As treatment options expanded and improved, there was an expectation that the patient population initiating treatment for chronic HCV would shift from an older, treatment-experienced population with more fibrosis to a younger, treatment-naïve population with milder liver disease. However, there has been a lack of investigation into the specific demographics and disease characteristics of DAA-prescribed patients relative to the availability of different DAA regimens. Using data from a network of providers and specialty pharmacies in the United States, we evaluated changes in patient demographics and practice settings from 2013 to 2017.

METHODS

Data Collection

Clinical, demographic, prescription, and dispensing data for adult (≥18 years) patients with HCV were collected from specialty pharmacies and physicians in the United States through Trio Health’s proprietary Innervation Platform, a portal for managing patient information. Where mandated by state law, patients signed an electronic informed consent allowing data collection. Each clinician and specialty pharmacy providing data signed agreements attesting to compliance with all rules and regulations regarding the disclosure of patient information to a shared database. Embedded in the data collection process are quality control assessments that identify potential errors within fields (eg, data type mismatches, unit conversion errors) and between fields (eg, sequential order of events, improbable combinations of vital or laboratory measures). Data identified as questionable are routed back to the source for confirmation or correction.
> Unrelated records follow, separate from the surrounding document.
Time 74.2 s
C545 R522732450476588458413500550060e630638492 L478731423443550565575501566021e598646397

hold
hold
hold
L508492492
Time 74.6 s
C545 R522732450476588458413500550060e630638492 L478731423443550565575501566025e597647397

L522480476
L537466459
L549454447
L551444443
This data collection process and study plan were approved by Western Institutional Review Board as an institutional review board exemption under 45 CFR 46.101(b)(4).
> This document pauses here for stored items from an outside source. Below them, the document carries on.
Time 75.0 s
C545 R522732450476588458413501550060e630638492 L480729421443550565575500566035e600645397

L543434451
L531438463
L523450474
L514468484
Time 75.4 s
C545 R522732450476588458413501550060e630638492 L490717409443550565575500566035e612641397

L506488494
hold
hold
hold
The analysis population included patients from the 50 US states plus Washington, DC, who were prescribed care for HCV from 1 of 2827 providers and were serviced by 1 of 16 specialty pharmacies.

Analyses

Six-month evaluation periods that spanned the introductions of treatment options were established as follows: December 2013 to May 2014 (n = 1438), inclusive of simeprevir and sofosbuvir availability; October 2014 to March 2015 (n = 2242), inclusive of ledipasvir/sofosbuvir and ombitasvir/paritaprevir/ritonavir plus dasabuvir availability; October 2015 to March 2016 (n = 5514), inclusive of daclatasvir availability; July 2016 to December 2016 (n = 5562), inclusive of elbasvir/grazoprevir and sofosbuvir/velpatasvir availability; and July 2017 to December 2017 (n = 5188), inclusive of sofosbuvir/velpatasvir/voxilaprevir and glecaprevir/pibrentasvir availability (Figure). All statistical analyses were conducted using SPSS 25 (IBM Corp; Armonk, New York) or JMP 14.2 (SAS Institute Inc; Cary, North Carolina). Differences between periods were assessed in SPSS 25 using χ2 (categorical variables) or Kruskal-Wallis (continuous variables) tests with Bonferroni correction for repeated measures. Column (period) proportions for categorical variables were subsequently analyzed using Z tests with Bonferroni correction. Trends were evaluated using either the Cochran-Armitage (linear trends for proportions; JMP 14.2) or Jonckheere-Terpstra (ordered trends for continuous or ordinal variables; SPSS 25) test.